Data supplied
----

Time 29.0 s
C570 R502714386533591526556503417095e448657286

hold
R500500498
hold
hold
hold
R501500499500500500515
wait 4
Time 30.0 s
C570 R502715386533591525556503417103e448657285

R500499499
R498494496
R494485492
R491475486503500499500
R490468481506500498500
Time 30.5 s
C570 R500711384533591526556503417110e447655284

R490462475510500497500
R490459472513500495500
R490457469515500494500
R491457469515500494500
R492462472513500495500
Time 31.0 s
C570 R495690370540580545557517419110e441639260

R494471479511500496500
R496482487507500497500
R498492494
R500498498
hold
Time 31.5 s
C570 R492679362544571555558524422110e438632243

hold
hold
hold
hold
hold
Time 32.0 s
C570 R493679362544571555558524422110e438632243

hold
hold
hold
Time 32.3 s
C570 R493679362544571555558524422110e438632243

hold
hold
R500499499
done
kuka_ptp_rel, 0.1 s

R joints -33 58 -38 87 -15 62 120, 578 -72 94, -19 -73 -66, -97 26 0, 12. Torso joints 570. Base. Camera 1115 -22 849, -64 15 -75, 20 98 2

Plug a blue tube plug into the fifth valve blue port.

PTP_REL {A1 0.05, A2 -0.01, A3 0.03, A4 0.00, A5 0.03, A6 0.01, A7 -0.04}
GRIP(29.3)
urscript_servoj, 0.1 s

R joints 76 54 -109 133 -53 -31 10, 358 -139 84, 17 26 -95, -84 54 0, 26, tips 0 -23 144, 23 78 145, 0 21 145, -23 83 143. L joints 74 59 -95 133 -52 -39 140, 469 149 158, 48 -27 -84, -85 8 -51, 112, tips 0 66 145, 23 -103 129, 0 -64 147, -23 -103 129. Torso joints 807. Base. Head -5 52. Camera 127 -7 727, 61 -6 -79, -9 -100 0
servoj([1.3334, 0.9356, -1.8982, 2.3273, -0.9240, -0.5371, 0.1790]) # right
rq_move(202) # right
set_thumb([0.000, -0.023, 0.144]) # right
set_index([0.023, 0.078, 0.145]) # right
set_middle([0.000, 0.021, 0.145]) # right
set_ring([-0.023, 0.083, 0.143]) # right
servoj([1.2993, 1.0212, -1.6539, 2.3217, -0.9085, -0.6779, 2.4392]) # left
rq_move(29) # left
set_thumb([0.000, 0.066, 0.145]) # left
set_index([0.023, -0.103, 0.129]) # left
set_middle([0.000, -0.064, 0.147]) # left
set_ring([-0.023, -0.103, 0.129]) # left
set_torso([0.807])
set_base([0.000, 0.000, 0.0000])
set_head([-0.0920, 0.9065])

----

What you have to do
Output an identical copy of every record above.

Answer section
Time 29.0 s
C570 R502714386533591526556503417095e448657286

hold
R500500498
hold
hold
hold
R501500499500500500515
wait 4
Time 30.0 s
C570 R502715386533591525556503417103e448657285

R500499499
R498494496
R494485492
R491475486503500499500
R490468481506500498500
Time 30.5 s
C570 R500711384533591526556503417110e447655284

R490462475510500497500
R490459472513500495500
R490457469515500494500
R491457469515500494500
R492462472513500495500
Time 31.0 s
C570 R495690370540580545557517419110e441639260

R494471479511500496500
R496482487507500497500
R498492494
R500498498
hold
Time 31.5 s
C570 R492679362544571555558524422110e438632243

hold
hold
hold
hold
hold
Time 32.0 s
C570 R493679362544571555558524422110e438632243

hold
hold
hold
Time 32.3 s
C570 R493679362544571555558524422110e438632243

hold
hold
R500499499
done
kuka_ptp_rel, 0.1 s

R joints -33 58 -38 87 -15 62 120, 578 -72 94, -19 -73 -66, -97 26 0, 12. Torso joints 570. Base. Camera 1115 -22 849, -64 15 -75, 20 98 2

Plug a blue tube plug into the fifth valve blue port.

PTP_REL {A1 0.05, A2 -0.01, A3 0.03, A4 0.00, A5 0.03, A6 0.01, A7 -0.04}
GRIP(29.3)
urscript_servoj, 0.1 s

R joints 76 54 -109 133 -53 -31 10, 358 -139 84, 17 26 -95, -84 54 0, 26, tips 0 -23 144, 23 78 145, 0 21 145, -23 83 143. L joints 74 59 -95 133 -52 -39 140, 469 149 158, 48 -27 -84, -85 8 -51, 112, tips 0 66 145, 23 -103 129, 0 -64 147, -23 -103 129. Torso joints 807. Base. Head -5 52. Camera 127 -7 727, 61 -6 -79, -9 -100 0
servoj([1.3334, 0.9356, -1.8982, 2.3273, -0.9240, -0.5371, 0.1790]) # right
rq_move(202) # right
set_thumb([0.000, -0.023, 0.144]) # right
set_index([0.023, 0.078, 0.145]) # right
set_middle([0.000, 0.021, 0.145]) # right
set_ring([-0.023, 0.083, 0.143]) # right
servoj([1.2993, 1.0212, -1.6539, 2.3217, -0.9085, -0.6779, 2.4392]) # left
rq_move(29) # left
set_thumb([0.000, 0.066, 0.145]) # left
set_index([0.023, -0.103, 0.129]) # left
set_middle([0.000, -0.064, 0.147]) # left
set_ring([-0.023, -0.103, 0.129]) # left
set_torso([0.807])
set_base([0.000, 0.000, 0.0000])
set_head([-0.0920, 0.9065])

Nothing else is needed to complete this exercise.